Cryptography Engineering
By Anak Wannaphaschaiyong
Blog blog
Explaining X where X = Montgomery form for efficient multiprecision multiplication arithmetic. modular-arithmetic
Prerequisites are the following
- Residue class of modulo N is all \(a\) that satisfy \(a + kN\) where N is a constant and \(k \in \mathbb{Z}\).
Montgomery multiplication is a method for performing fast modular multiplication.
The algorithm uses the Montgomery forms of \(a\) and \(b\) to efficiently compute the Montgomery form of \(ab \mod N\). The efficiency comes from avoiding expensive division operation.
Montgomery form depends on a constant \(R > N\) which is coprime to \(N\). The constant R can be chosen so that division by R is easy. In practice, \(R\) is always a power of two, since division by powers of two can be implemented by bit shifting.
Computation speed of Montgomery multiplication is beneficial when many multiplication are performed in a row e.g. exponential. This is because convert number \(a\) and number \(b\) into Montgomery form and their product out of Montgomery form means that computing a single product by Montgomery multiplication is slower than the conventional or Barett reduction
algorithms.
Addition and subtraction in Montgomery form are the same as ordinary modular addition. \((a \mod R) + (b \mod R) = (a+b) \mod R\) \((a \mod R) - (b \mod R) = (a-b) \mod R\)

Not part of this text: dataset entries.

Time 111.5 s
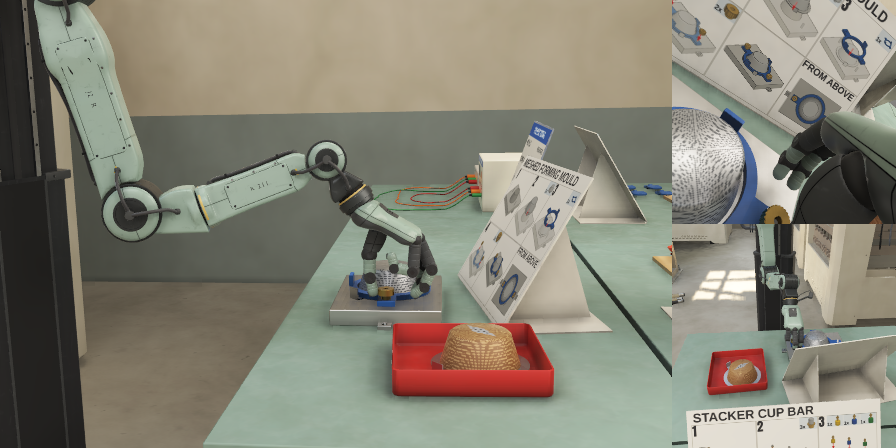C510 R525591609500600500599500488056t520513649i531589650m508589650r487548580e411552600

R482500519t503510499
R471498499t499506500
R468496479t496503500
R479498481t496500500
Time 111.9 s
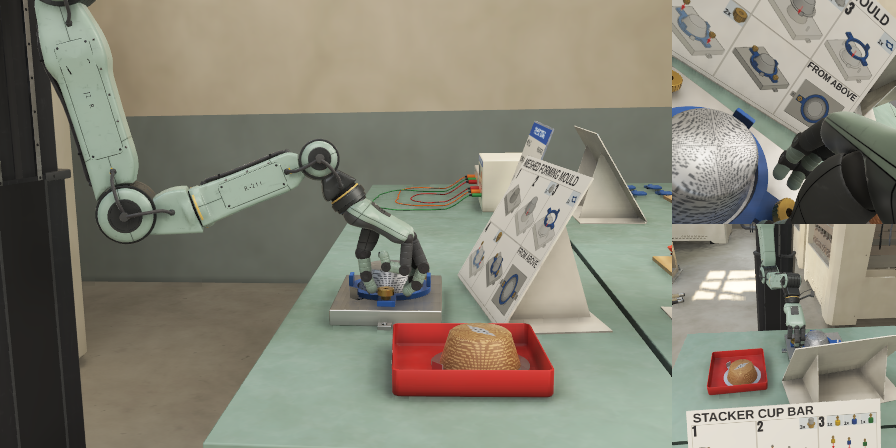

On the other hand, multiplication in Montgomery form are the different to ordinary modular multiplication \((aR \mod N)(bR \mod N) \mod N = (abR)R \mod N\)
We know that R and N are coprime. Using to Bezout's identity
, we get \(RR’-NN'=1\) where \(0 < R’ < N \text{ and } 0 < N’ < R\) (I am not sure why \(0 < R’ < N \text{ and } 0 < N’ < R\) has to be true. I am only aware of a condition that \(R > N\). Intuitively, the condition holds when \(R » N\), but I am not sure for the all cases where \(R > N\))
Since \(R’\) is always exists, we get \(ab \mod N = abR’ \mod N\).